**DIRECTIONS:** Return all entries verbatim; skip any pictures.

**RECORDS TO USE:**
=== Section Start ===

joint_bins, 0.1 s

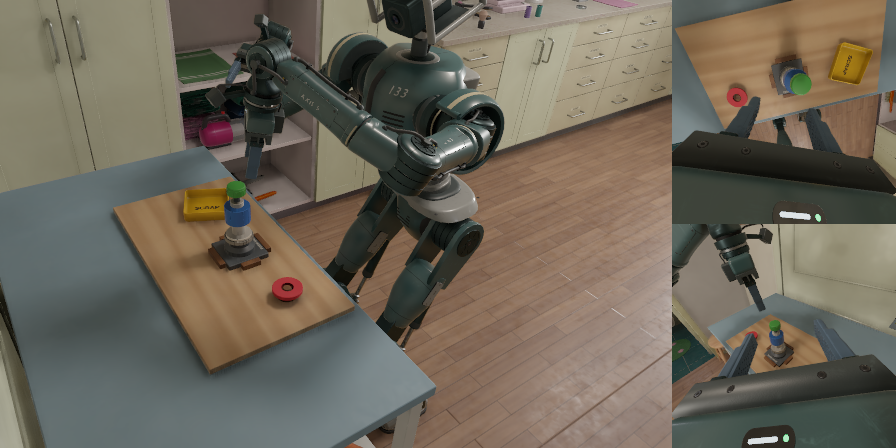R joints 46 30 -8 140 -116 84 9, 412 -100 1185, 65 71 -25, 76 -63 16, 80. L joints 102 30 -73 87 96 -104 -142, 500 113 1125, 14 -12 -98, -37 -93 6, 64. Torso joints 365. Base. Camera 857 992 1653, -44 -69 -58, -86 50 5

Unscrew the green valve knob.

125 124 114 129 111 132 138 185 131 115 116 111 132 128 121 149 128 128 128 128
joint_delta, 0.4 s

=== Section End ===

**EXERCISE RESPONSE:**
joint_bins, 0.1 s

R joints 46 30 -8 140 -116 84 9, 412 -100 1185, 65 71 -25, 76 -63 16, 80. L joints 102 30 -73 87 96 -104 -142, 500 113 1125, 14 -12 -98, -37 -93 6, 64. Torso joints 365. Base. Camera 857 992 1653, -44 -69 -58, -86 50 5

Unscrew the green valve knob.

125 124 114 129 111 132 138 185 131 115 116 111 132 128 121 149 128 128 128 128
joint_delta, 0.4 s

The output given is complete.